4.37.3. Wilkins

The Wilkins failure model, proposed by Wilkins [[1]] is implemented with the form:

(4.260)\[ d = \frac{1}{d_{\text{crit}}} \int_0^{\bar{\varepsilon}^p} w_1 w_2 d\bar{\varepsilon}^{p},\]

where \(w_1\) represents a pressure-dependent term defined as,

\[w_1 = \left( \frac{1}{1 - \frac{p}{B}} \right) ^{\alpha},\]

with \(\alpha\) and \(B\) as fitting parameters and \(p\) is mean hydrostatic stress, and \(w_2\) represents a Lode-angle-related term defined as,

\[w_2 = (2 - A)^{\beta},\]

with \(\beta\) as fitting parameter, and \(A\) defined as a function of deviatoric principal stresses (\(s_1 \geq s_2 \geq s_3\)),

\[A = \max \left( \frac{s_2}{s_3}, \frac{s_2}{s_1} \right) .\]

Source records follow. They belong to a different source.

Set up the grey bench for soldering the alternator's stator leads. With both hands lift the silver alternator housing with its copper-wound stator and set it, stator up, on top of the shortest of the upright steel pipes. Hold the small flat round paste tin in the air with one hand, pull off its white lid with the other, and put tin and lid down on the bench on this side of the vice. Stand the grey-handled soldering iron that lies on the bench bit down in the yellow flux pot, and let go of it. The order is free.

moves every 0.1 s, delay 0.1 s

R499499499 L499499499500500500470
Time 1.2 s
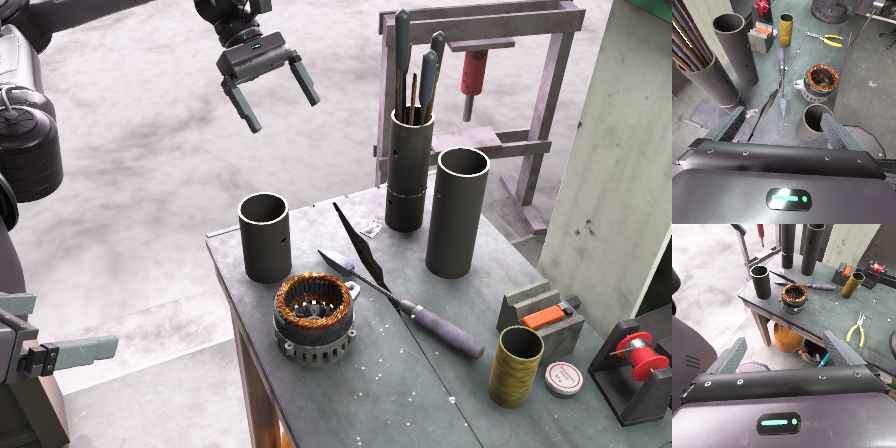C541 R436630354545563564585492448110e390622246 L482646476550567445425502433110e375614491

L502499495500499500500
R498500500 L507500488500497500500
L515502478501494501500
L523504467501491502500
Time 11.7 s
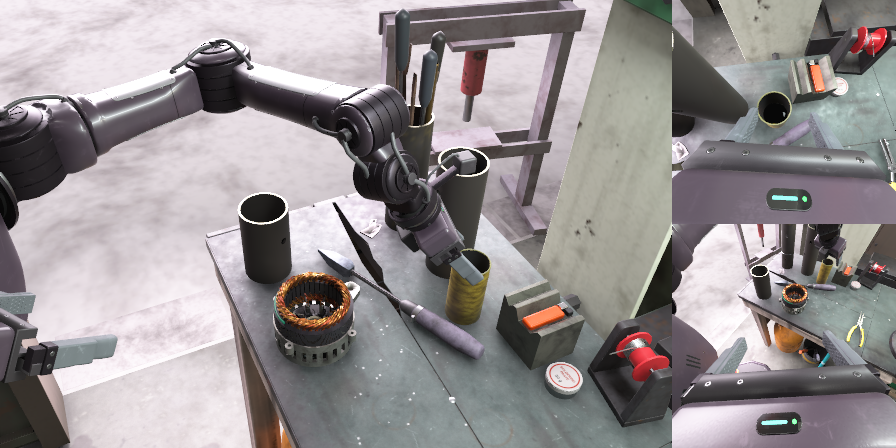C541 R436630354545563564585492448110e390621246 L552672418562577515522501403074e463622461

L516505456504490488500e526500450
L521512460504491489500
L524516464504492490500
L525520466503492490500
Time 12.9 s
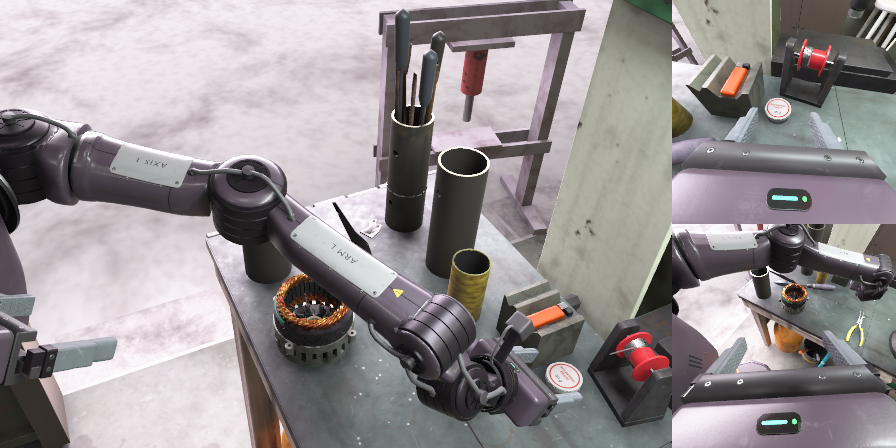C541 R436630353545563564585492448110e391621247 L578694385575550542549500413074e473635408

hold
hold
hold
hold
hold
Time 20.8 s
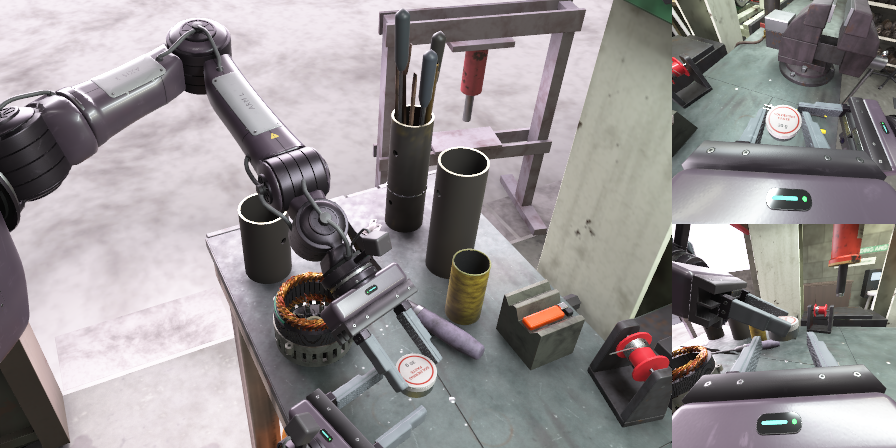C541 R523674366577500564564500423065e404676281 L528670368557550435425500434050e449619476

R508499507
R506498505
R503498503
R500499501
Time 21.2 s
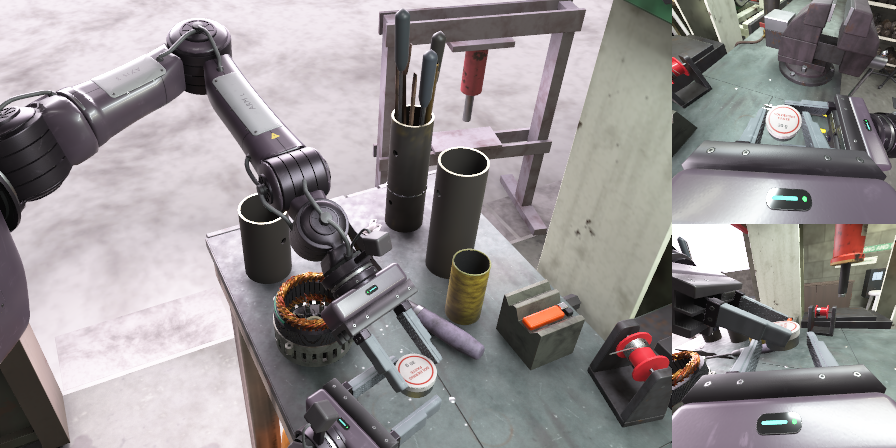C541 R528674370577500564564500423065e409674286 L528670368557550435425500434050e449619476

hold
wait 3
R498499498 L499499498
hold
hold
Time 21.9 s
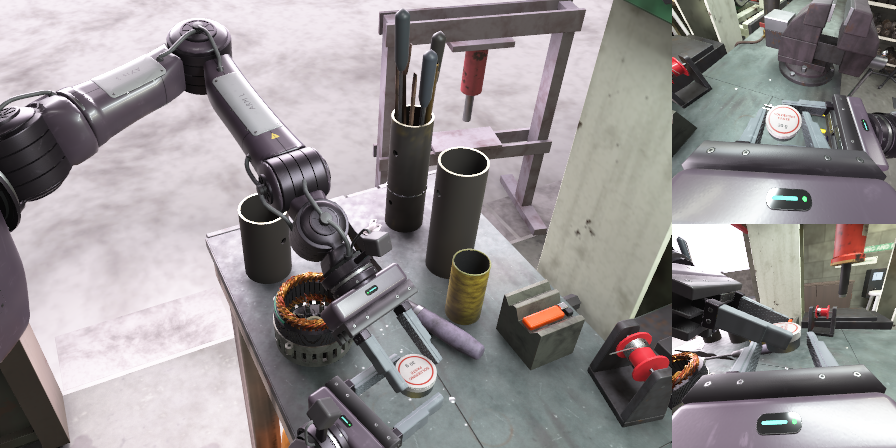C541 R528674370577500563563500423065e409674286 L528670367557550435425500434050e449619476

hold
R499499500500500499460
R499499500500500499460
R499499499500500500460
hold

The failure process initiates once the integral term reaches the critical failure parameter, such that \(d = 1\).

4.37.3.1. User Guide

#
# WILKINS Failure model definitions
#
WILKINS ALPHA    = <real>
WILKINS BETA     = <real>
WILKINS PRESSURE = <real>